Нина сидит на берегу, обхватив руками голые колени, и смотрит на море.
Место уединенное. Хаос гранита. Редкие кусты, два-три деревца, но их листья не в силах заслонить палящего солнца. Кожа, обдуваемая морским бризом, потемнела, покрылась пепельным налетом. Тронешь губами — соленая.

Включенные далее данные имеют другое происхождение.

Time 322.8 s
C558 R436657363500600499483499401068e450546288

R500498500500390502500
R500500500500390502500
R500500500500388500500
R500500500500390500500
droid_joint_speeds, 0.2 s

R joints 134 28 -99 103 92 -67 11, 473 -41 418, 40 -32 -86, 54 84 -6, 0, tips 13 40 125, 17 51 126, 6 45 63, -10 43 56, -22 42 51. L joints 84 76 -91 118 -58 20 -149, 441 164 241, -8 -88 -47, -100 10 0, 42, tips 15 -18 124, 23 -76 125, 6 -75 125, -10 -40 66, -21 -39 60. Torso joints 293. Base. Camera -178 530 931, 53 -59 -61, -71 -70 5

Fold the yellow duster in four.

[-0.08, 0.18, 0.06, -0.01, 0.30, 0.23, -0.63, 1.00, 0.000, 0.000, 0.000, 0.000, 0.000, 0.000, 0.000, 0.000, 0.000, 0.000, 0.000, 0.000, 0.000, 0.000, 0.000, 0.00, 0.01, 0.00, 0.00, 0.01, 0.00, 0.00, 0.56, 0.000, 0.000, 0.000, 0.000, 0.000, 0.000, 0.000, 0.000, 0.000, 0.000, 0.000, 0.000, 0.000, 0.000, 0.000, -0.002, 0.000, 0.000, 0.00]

Возле босых ног, на колкой траве, — книги, защитные очки, полотенце. На берегу не читается. Голубая даль словно вбирает в себя, вызывает оцепенение. И даже плотно смежив ресницы, Нина отчетливо видит мол, знакомые скалы по грудь в пенящейся воде, контуры замерших на горизонте эсминцев.

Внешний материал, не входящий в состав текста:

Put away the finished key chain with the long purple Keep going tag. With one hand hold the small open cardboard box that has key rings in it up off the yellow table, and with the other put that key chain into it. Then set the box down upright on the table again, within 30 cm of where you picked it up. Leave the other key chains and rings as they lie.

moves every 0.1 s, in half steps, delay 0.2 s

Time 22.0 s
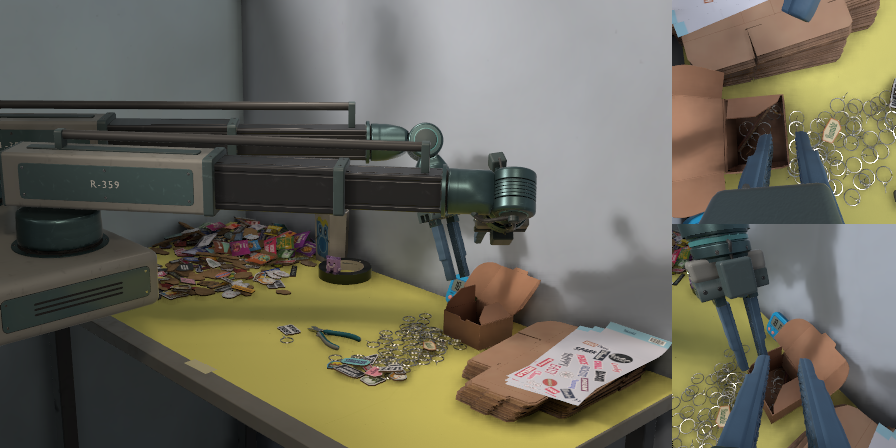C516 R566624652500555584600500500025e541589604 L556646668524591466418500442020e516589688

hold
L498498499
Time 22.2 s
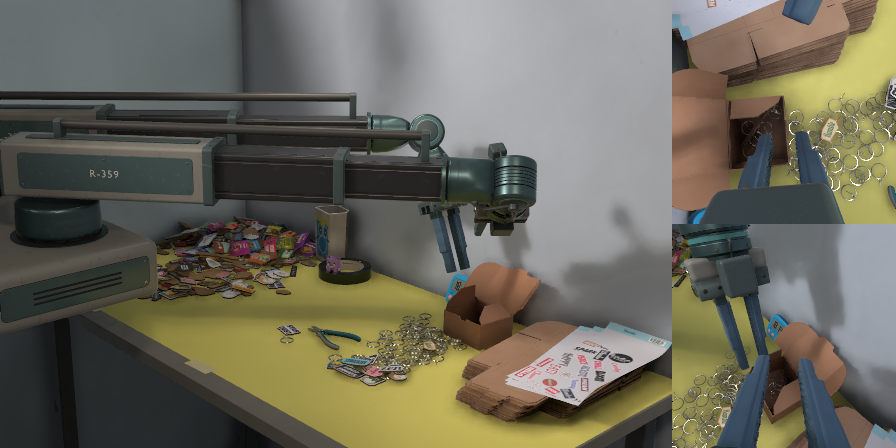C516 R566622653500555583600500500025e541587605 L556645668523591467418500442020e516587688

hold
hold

Она приходит сюда и по вечерам, когда склоны гор делаются аспидно-черными, а огни домов светятся из этой черноты, как отверстия пещер. Невольно приходят на ум воинственные племена тавров, некогда заселявших этот древний берег. Море тускло мерцает. В космах водорослей камни-кругляши выступают из его мертвой зыби, будто головы подплывающих к берегу чудищ. Где-то вдруг по-шакальи завоет сирена — надрывно и голодно. Мечи прожекторов прощупывают каждый выступ берега. И часы бегут, и невозможно освободиться от гипнотизирующего влияния природы — ощущаешь себя ее частичкой.
…Ступенчатой тропой, цепляясь за кусты, на кручу взбежал медно-красный мужчина с выгоревшими лимонными волосами. Он с пляжа, в одних трусах. Увидев одиноко сидящую девушку, картинно замер на обрыве: правая нога, чуть согнутая в колене, поставлена на камень, взгляд устремлен в неопределенную даль; затем пружинисто побежал по тропе к Нине и в трех шагах от нее деланно выразил удивление:
— О! Не думал, что тут кто-то есть. Я вам не помешал?
Нина промолчала.
— Вам не скучно одной?
— Не скучно.
— Что это вы читаете?
Нина снова ничего не ответила, и он сам поднял с земли книги.
— «Илиада» и… глазам своим не верю! — «Конец осиного гнезда». Ха-ха-ха! Антика и детективчик! Странное соседство! И ничего — уживаются?
— Они — да, мы — навряд ли.
— О, вы, я вижу, не из болтливых. Давно здесь?
— С сотворения мира…
Холодность и колкость ответов дают почувствовать, что знакомство не состоится, и мужчина уходит чуть раздосадованный, прыгает с камня на камень.
Нине до отвращения надоели подобные диалоги, и она предпочла пляжу это диковатое место. Впрочем, и здесь покой не гарантирован…
Перед обедом Нина спускалась к морю и купалась. Леденящий холод еще не обогретой воды приходилось побеждать резкими, сильными движениями. Выйдя на берег, снимала резиновую шапочку и молча шла через пляж к себе, на скалистую кручу.
У Нины не было знакомых, и она их не искала. Только с хозяйкой дома, у которой снимала комнату, сошлась поближе. Старая одинокая женщина часами дремала, сидя на ступеньках крылечка возле канатостволой глицинии. Вернувшись с моря, Нина помогала ей готовить обед, и Ганна Николаевна неторопливо рассказывала про свое житье-бытье, и про радость, и про горе, но всегда словами одинаково ровными и бесстрастными.
— Уж и не знаю, Ниночка, когда мои деды-прадеды приехали сюда из России. Одному богу ведомо. Только давно. Очень давно, при какой-то царице… Дом-то мой перестроен, а был тут ранее старый, с окнами во двор, и принадлежал он турку. Когда турок выгнали, был он даден моему прадеду за долгую службу на флоте. Да, на флоте… В нашем роду все моряки, и мой муж, и сыновья. Море-то сызмалетства в глаза глядит, сманивает…
В войну Ганна Николаевна осталась одинокой. Муж и два сына погибли под Феодосией. Были десантниками.